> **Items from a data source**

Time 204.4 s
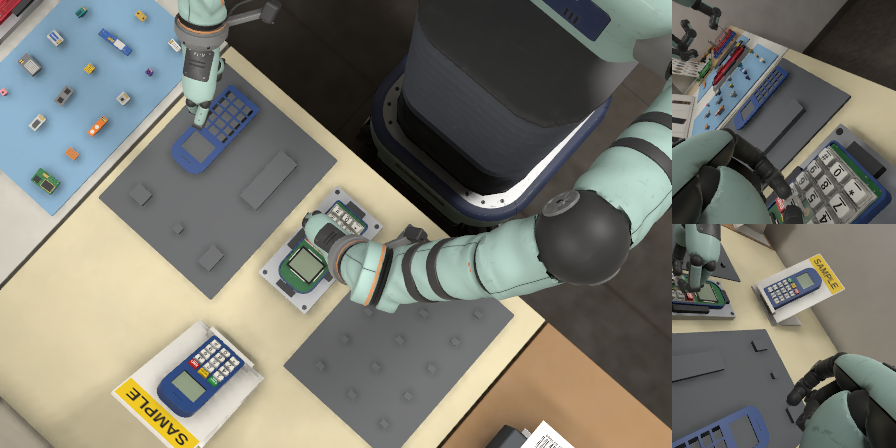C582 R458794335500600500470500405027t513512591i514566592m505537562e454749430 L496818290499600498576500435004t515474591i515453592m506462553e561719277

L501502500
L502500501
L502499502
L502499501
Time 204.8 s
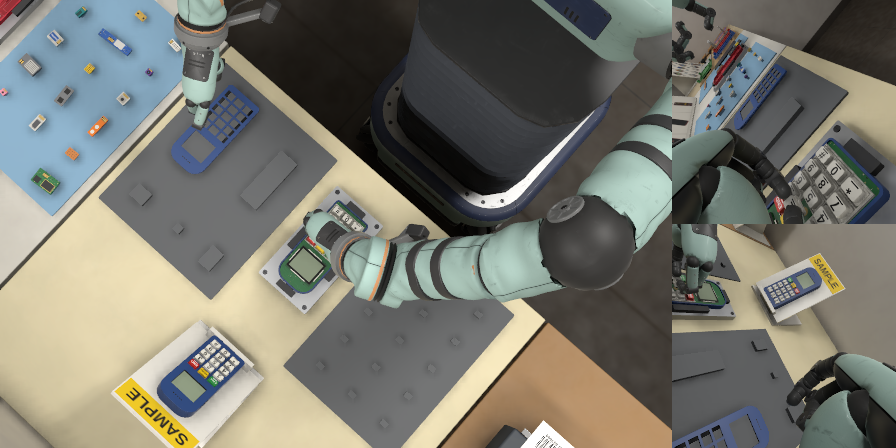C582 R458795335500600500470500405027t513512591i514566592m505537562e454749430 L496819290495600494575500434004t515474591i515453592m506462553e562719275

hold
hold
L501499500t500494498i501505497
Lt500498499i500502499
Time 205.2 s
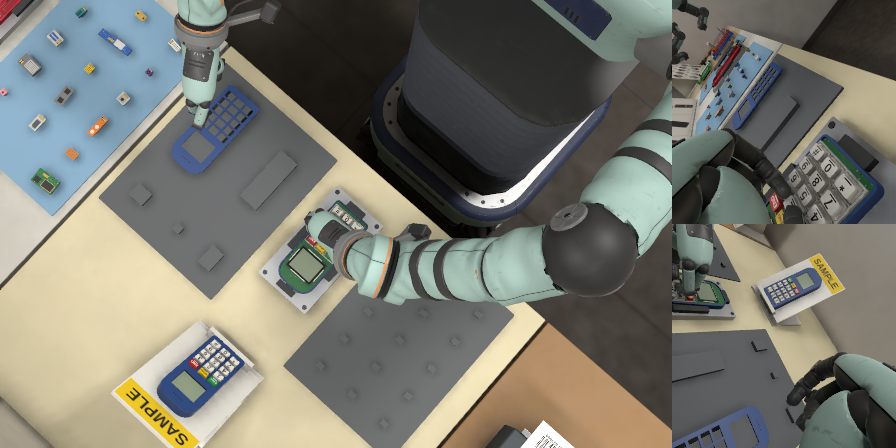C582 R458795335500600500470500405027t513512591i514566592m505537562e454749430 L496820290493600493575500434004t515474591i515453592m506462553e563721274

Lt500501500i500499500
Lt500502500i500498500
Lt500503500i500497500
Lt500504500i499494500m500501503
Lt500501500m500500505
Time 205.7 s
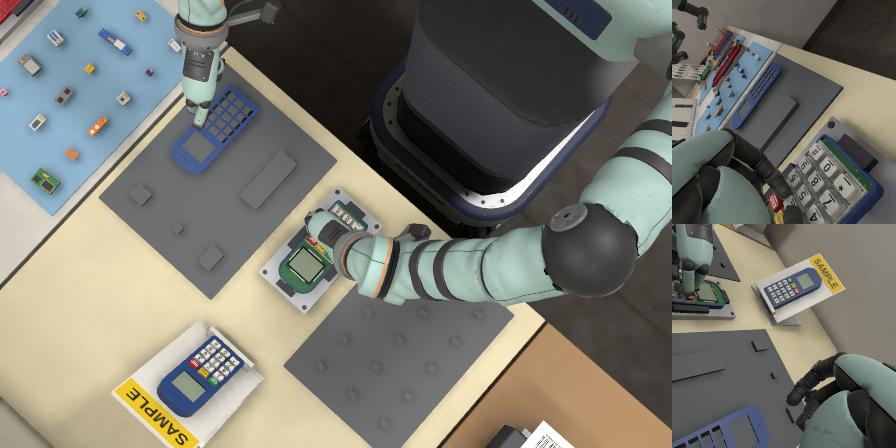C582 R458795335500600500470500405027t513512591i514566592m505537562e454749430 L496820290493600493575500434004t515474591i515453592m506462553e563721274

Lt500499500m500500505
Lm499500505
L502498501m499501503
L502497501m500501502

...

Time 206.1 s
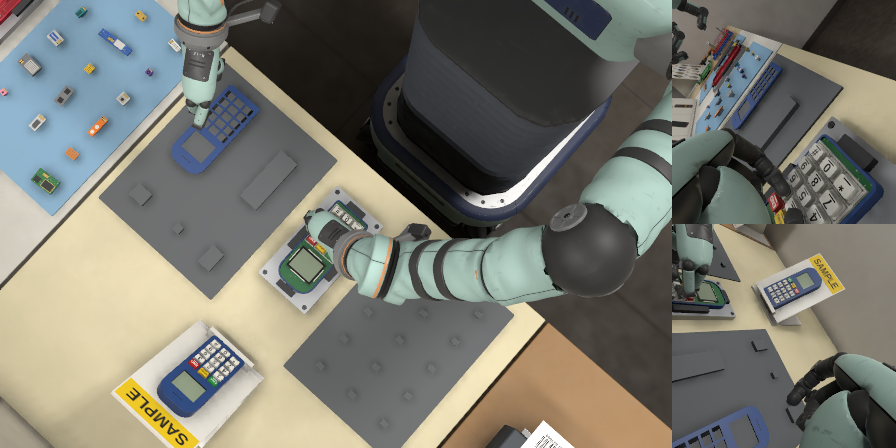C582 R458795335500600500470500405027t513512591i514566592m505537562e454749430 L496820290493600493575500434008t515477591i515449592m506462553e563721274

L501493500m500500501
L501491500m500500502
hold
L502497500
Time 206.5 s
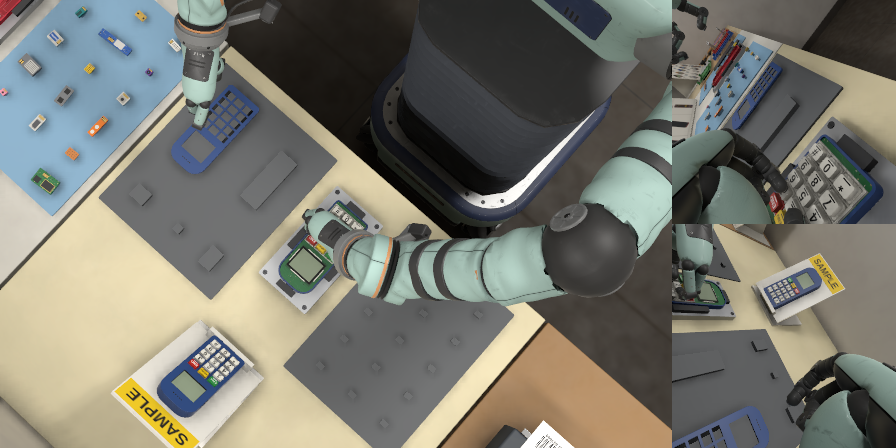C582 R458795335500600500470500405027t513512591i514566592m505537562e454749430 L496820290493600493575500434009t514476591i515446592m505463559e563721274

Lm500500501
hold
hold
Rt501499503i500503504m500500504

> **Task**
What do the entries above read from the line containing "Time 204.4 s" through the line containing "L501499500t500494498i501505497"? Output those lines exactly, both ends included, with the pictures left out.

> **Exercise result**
Time 204.4 s
C582 R458794335500600500470500405027t513512591i514566592m505537562e454749430 L496818290499600498576500435004t515474591i515453592m506462553e561719277

L501502500
L502500501
L502499502
L502499501
Time 204.8 s
C582 R458795335500600500470500405027t513512591i514566592m505537562e454749430 L496819290495600494575500434004t515474591i515453592m506462553e562719275

hold
hold
L501499500t500494498i501505497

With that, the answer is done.